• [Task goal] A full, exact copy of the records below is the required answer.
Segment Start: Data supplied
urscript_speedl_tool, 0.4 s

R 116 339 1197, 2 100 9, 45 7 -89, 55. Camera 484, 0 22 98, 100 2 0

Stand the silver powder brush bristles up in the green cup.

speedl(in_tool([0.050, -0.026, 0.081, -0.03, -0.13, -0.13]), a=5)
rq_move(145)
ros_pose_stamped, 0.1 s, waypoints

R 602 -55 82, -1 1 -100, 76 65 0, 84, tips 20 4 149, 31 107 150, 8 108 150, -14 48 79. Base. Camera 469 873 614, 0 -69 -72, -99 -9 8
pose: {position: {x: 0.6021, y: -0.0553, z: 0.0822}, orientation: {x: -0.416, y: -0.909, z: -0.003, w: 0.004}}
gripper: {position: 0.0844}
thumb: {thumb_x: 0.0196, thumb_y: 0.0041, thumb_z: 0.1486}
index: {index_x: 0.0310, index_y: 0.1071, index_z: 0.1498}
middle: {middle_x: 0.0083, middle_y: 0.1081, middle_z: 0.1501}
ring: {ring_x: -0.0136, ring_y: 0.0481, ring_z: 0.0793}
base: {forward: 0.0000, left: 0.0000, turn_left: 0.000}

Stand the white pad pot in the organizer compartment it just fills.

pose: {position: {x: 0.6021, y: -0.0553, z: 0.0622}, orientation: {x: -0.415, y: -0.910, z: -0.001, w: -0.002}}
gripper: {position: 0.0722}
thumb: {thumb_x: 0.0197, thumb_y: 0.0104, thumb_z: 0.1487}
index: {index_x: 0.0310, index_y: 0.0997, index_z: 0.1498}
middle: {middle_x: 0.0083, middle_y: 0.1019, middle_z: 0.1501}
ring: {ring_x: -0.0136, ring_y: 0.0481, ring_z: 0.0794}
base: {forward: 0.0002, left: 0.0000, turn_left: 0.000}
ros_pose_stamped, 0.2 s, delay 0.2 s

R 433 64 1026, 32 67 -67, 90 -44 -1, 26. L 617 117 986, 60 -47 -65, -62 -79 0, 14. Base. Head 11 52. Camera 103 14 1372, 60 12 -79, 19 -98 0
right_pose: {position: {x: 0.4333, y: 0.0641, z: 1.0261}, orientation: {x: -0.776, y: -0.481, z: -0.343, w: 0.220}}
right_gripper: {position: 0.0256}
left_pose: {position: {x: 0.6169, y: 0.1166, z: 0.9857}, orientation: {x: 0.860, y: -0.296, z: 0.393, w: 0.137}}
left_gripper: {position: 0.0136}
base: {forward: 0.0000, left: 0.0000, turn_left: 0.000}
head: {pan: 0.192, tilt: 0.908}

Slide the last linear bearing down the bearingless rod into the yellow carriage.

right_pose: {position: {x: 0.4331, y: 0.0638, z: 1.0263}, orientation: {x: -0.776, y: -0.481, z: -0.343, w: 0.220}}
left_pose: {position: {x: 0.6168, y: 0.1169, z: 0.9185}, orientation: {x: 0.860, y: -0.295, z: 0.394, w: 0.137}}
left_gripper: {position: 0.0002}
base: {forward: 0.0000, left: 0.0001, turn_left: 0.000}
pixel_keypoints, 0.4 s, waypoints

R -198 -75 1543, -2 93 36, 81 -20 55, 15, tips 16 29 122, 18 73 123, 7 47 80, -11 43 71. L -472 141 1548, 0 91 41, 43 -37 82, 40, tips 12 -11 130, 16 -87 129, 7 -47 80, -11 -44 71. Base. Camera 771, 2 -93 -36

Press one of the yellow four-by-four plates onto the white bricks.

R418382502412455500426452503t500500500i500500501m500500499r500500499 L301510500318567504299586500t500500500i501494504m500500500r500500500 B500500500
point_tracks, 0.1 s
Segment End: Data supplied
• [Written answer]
urscript_speedl_tool, 0.4 s

R 116 339 1197, 2 100 9, 45 7 -89, 55. Camera 484, 0 22 98, 100 2 0

Stand the silver powder brush bristles up in the green cup.

speedl(in_tool([0.050, -0.026, 0.081, -0.03, -0.13, -0.13]), a=5)
rq_move(145)
ros_pose_stamped, 0.1 s, waypoints

R 602 -55 82, -1 1 -100, 76 65 0, 84, tips 20 4 149, 31 107 150, 8 108 150, -14 48 79. Base. Camera 469 873 614, 0 -69 -72, -99 -9 8
pose: {position: {x: 0.6021, y: -0.0553, z: 0.0822}, orientation: {x: -0.416, y: -0.909, z: -0.003, w: 0.004}}
gripper: {position: 0.0844}
thumb: {thumb_x: 0.0196, thumb_y: 0.0041, thumb_z: 0.1486}
index: {index_x: 0.0310, index_y: 0.1071, index_z: 0.1498}
middle: {middle_x: 0.0083, middle_y: 0.1081, middle_z: 0.1501}
ring: {ring_x: -0.0136, ring_y: 0.0481, ring_z: 0.0793}
base: {forward: 0.0000, left: 0.0000, turn_left: 0.000}

Stand the white pad pot in the organizer compartment it just fills.

pose: {position: {x: 0.6021, y: -0.0553, z: 0.0622}, orientation: {x: -0.415, y: -0.910, z: -0.001, w: -0.002}}
gripper: {position: 0.0722}
thumb: {thumb_x: 0.0197, thumb_y: 0.0104, thumb_z: 0.1487}
index: {index_x: 0.0310, index_y: 0.0997, index_z: 0.1498}
middle: {middle_x: 0.0083, middle_y: 0.1019, middle_z: 0.1501}
ring: {ring_x: -0.0136, ring_y: 0.0481, ring_z: 0.0794}
base: {forward: 0.0002, left: 0.0000, turn_left: 0.000}
ros_pose_stamped, 0.2 s, delay 0.2 s

R 433 64 1026, 32 67 -67, 90 -44 -1, 26. L 617 117 986, 60 -47 -65, -62 -79 0, 14. Base. Head 11 52. Camera 103 14 1372, 60 12 -79, 19 -98 0
right_pose: {position: {x: 0.4333, y: 0.0641, z: 1.0261}, orientation: {x: -0.776, y: -0.481, z: -0.343, w: 0.220}}
right_gripper: {position: 0.0256}
left_pose: {position: {x: 0.6169, y: 0.1166, z: 0.9857}, orientation: {x: 0.860, y: -0.296, z: 0.393, w: 0.137}}
left_gripper: {position: 0.0136}
base: {forward: 0.0000, left: 0.0000, turn_left: 0.000}
head: {pan: 0.192, tilt: 0.908}

Slide the last linear bearing down the bearingless rod into the yellow carriage.

right_pose: {position: {x: 0.4331, y: 0.0638, z: 1.0263}, orientation: {x: -0.776, y: -0.481, z: -0.343, w: 0.220}}
left_pose: {position: {x: 0.6168, y: 0.1169, z: 0.9185}, orientation: {x: 0.860, y: -0.295, z: 0.394, w: 0.137}}
left_gripper: {position: 0.0002}
base: {forward: 0.0000, left: 0.0001, turn_left: 0.000}
pixel_keypoints, 0.4 s, waypoints

R -198 -75 1543, -2 93 36, 81 -20 55, 15, tips 16 29 122, 18 73 123, 7 47 80, -11 43 71. L -472 141 1548, 0 91 41, 43 -37 82, 40, tips 12 -11 130, 16 -87 129, 7 -47 80, -11 -44 71. Base. Camera 771, 2 -93 -36

Press one of the yellow four-by-four plates onto the white bricks.

R418382502412455500426452503t500500500i500500501m500500499r500500499 L301510500318567504299586500t500500500i501494504m500500500r500500500 B500500500
point_tracks, 0.1 s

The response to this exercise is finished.